Particular Solution
Consider the nonhomogeneous differential equation $$${{y}}^{{{\left({n}\right)}}}+{a}_{{{n}-{1}}}{\left({x}\right)}{{y}}^{{{\left({n}-{1}\right)}}}+\ldots+{a}_{{1}}{\left({x}\right)}{y}'+{a}_{{0}}{\left({x}\right)}{y}={g{{\left({x}\right)}}}$$$.
Recall from the section about linear independence that the solution of the corresponding homogeneous equation $$${{y}}^{{{\left({n}\right)}}}+{a}_{{{n}-{1}}}{\left({x}\right)}{{y}}^{{{\left({n}-{1}\right)}}}+\ldots+{a}_{{1}}{\left({x}\right)}{y}'+{a}_{{0}}{\left({x}\right)}{y}={0}$$$ is given as $$${y}_{{h}}={c}_{{1}}{y}_{{1}}{\left({x}\right)}+{c}_{{2}}{y}_{{2}}{\left({x}\right)}+\ldots+{c}_{{n}}{y}_{{n}}{\left({x}\right)}$$$.

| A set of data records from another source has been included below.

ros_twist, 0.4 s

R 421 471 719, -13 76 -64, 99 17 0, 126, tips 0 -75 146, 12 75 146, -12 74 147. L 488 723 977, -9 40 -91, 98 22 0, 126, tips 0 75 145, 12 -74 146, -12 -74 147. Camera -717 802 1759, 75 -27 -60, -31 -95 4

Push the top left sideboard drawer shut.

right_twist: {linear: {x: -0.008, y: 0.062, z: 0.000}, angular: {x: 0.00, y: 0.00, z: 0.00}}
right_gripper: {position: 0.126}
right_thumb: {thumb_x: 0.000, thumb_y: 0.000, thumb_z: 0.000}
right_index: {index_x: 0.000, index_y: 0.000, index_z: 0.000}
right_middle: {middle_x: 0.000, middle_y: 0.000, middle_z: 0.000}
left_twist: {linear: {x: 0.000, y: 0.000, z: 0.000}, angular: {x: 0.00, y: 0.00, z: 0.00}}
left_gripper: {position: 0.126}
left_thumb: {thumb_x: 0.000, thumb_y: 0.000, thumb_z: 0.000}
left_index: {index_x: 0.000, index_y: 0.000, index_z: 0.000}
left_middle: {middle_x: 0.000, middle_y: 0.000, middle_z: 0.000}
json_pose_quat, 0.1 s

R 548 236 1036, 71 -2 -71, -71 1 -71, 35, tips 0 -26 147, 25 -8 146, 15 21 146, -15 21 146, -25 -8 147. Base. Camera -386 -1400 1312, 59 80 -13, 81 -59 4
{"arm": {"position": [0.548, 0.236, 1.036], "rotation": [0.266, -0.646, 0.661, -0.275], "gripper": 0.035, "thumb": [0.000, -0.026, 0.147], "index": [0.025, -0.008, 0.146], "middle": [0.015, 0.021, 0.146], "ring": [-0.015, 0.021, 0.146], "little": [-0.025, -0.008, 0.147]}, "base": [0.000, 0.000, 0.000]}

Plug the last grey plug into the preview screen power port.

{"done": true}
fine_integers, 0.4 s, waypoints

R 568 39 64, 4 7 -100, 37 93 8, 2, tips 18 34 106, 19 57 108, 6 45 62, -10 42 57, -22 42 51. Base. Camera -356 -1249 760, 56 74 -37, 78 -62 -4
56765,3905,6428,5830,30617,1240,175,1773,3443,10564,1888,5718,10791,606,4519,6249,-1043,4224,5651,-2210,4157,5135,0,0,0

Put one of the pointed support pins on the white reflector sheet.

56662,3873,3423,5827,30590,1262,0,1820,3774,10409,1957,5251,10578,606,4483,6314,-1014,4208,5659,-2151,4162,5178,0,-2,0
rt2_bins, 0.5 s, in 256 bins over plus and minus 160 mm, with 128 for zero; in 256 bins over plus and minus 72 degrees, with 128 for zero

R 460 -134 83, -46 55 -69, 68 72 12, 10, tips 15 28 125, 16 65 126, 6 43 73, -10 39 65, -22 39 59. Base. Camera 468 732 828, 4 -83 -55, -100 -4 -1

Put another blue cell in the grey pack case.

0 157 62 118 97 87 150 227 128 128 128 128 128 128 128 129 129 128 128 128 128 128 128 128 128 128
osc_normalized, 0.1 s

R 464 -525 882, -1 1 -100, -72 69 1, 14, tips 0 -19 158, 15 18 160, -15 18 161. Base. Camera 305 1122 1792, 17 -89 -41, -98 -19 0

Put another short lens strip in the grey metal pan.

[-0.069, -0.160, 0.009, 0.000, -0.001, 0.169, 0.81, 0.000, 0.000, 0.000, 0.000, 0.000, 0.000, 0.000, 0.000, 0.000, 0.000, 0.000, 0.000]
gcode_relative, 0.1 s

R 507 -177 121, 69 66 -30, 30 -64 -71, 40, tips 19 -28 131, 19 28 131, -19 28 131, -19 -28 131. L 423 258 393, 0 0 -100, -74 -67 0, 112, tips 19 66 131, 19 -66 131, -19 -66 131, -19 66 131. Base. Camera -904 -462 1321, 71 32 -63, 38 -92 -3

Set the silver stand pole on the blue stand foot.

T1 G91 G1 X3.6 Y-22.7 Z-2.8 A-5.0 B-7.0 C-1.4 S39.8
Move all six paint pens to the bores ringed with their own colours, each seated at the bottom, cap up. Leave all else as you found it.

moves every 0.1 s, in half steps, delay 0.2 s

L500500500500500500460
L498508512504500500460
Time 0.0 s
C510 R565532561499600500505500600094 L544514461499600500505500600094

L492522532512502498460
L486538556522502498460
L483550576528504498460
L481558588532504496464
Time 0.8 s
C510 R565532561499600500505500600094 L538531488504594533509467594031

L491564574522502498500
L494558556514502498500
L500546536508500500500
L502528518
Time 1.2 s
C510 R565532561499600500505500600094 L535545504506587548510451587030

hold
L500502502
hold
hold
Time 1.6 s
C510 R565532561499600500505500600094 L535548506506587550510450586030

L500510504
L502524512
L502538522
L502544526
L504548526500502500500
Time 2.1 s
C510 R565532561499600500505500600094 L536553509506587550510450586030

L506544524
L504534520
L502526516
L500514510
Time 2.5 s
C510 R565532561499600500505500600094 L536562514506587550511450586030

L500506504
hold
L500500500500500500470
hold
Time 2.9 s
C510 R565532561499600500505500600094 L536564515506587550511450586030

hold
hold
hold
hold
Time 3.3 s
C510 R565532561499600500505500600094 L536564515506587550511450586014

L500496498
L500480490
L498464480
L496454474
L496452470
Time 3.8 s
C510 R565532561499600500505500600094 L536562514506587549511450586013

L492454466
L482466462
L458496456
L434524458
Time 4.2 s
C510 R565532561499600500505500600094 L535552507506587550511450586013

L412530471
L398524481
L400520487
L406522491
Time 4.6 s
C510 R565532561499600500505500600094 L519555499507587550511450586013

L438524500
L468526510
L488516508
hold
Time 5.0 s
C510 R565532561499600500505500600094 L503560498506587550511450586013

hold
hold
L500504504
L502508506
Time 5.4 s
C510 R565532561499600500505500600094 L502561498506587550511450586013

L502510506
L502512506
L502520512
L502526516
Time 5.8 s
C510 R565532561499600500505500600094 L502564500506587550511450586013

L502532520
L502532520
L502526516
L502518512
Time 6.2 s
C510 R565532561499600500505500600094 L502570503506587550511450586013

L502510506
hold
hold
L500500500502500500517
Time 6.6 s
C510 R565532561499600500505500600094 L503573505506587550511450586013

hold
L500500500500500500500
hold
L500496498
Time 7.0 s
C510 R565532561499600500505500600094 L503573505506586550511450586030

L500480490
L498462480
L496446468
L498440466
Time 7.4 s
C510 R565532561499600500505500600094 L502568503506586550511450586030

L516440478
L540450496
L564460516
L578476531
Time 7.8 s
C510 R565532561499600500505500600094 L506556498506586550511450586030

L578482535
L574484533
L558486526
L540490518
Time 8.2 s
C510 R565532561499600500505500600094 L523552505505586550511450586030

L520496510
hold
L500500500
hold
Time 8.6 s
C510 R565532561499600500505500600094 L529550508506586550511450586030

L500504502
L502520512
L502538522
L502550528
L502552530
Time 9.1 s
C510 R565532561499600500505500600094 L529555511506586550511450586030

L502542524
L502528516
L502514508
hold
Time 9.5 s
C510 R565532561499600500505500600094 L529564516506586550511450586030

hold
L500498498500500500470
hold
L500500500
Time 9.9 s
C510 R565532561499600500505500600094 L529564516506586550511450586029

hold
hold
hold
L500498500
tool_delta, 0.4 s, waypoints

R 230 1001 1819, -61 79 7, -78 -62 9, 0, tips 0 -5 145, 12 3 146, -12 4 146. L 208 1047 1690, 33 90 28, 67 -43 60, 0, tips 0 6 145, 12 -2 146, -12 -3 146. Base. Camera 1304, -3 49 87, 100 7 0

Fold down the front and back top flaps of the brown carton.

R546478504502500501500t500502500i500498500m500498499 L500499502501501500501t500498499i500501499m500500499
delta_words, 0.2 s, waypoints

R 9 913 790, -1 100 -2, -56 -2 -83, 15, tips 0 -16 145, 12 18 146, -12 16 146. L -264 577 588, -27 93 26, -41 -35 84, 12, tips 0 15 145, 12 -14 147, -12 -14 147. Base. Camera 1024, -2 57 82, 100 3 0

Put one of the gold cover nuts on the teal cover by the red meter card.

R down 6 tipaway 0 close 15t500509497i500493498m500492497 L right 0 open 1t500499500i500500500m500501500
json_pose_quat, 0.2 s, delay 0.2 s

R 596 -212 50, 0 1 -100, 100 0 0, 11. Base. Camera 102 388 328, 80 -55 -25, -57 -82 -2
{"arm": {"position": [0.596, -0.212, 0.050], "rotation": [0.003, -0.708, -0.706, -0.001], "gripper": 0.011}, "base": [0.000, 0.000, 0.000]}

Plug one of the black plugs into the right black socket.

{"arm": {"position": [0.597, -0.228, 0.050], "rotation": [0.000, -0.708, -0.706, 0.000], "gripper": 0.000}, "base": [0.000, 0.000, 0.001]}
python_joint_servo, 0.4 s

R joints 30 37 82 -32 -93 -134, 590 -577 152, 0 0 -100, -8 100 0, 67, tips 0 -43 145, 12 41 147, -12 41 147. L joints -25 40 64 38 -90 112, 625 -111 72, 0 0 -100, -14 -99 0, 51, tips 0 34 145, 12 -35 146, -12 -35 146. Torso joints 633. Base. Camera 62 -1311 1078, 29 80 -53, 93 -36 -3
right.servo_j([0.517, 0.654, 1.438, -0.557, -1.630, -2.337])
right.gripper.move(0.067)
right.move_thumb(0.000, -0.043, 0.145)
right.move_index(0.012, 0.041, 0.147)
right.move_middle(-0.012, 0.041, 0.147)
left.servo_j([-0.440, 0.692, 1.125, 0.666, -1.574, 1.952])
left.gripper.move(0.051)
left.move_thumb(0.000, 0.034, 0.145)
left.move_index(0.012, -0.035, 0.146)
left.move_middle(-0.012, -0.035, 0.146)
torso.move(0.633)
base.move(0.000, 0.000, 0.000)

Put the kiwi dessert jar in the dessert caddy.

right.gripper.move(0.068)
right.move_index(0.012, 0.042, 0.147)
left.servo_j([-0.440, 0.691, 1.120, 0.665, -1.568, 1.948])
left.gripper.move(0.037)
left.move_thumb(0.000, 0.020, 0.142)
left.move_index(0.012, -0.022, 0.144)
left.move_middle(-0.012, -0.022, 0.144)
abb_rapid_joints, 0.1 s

If $$${y}_{{p}}$$$ is the solution of the nonhomogeneous equation, the general solution of the nonhomogeneous equation is $$${y}={y}_{{h}}+{y}_{{p}}$$$.
Proof.
Plug $$${y}={y}_{{h}}+{y}_{{p}}$$$ into the differential equation:
$$${{\left({y}_{{h}}+{y}_{{p}}\right)}}^{{{\left({n}\right)}}}+{a}_{{{n}-{1}}}{\left({x}\right)}{{\left({y}_{{h}}+{y}_{{p}}\right)}}^{{{\left({n}-{1}\right)}}}+\ldots+{a}_{{1}}{\left({x}\right)}{\left({y}_{{h}}+{y}_{{p}}\right)}'+{a}_{{0}}{\left({x}\right)}{y}=$$$
$$$={\left({{y}_{{h}}^{{{\left({n}\right)}}}}+{a}_{{{n}-{1}}}{\left({x}\right)}{{y}_{{h}}^{{{\left({n}-{1}\right)}}}}+\ldots+{a}_{{1}}{\left({x}\right)}{y}_{{h}}'+{a}_{{0}}{\left({x}\right)}{y}_{{h}}\right)}+{\left({{y}_{{p}}^{{{\left({n}\right)}}}}+{a}_{{{n}-{1}}}{\left({x}\right)}{{y}_{{p}}^{{{\left({n}-{1}\right)}}}}+\ldots+{a}_{{1}}{\left({x}\right)}{y}_{{p}}'+{a}_{{0}}{\left({x}\right)}{y}_{{p}}\right)}=$$$
$$$={0}+{g{{\left({x}\right)}}}={g{{\left({x}\right)}}}$$$
So, indeed, $$${y}={y}_{{p}}+{y}_{{h}}$$$ is the solution of the nonhomogeneous differential equation.
Now, let's consider an example.
Example. The solution of the homogeneous equation $$${y}''+{y}'-{2}{y}={0}$$$ is $$${y}_{{h}}={c}_{{1}}{{e}}^{{-{2}{x}}}+{c}_{{2}}{{e}}^{{{x}}}$$$. For the nonhomogeneous equation $$${y}''+{y}'-{2}{y}={2}{\left({1}+{x}-{{x}}^{{2}}\right)}$$$, the particular solution is $$${y}_{{p}}={{x}}^{{2}}$$$. So, the general solution of the nonhomogeneous differential equation is $$${y}''+{y}'-{2}{y}={2}{\left({1}+{x}-{{x}}^{{2}}\right)}$$$ is $$${y}={y}_{{h}}+{y}_{{p}}={c}_{{1}}{{e}}^{{-{2}{x}}}+{c}_{{2}}{{e}}^{{x}}+{{x}}^{{2}}$$$.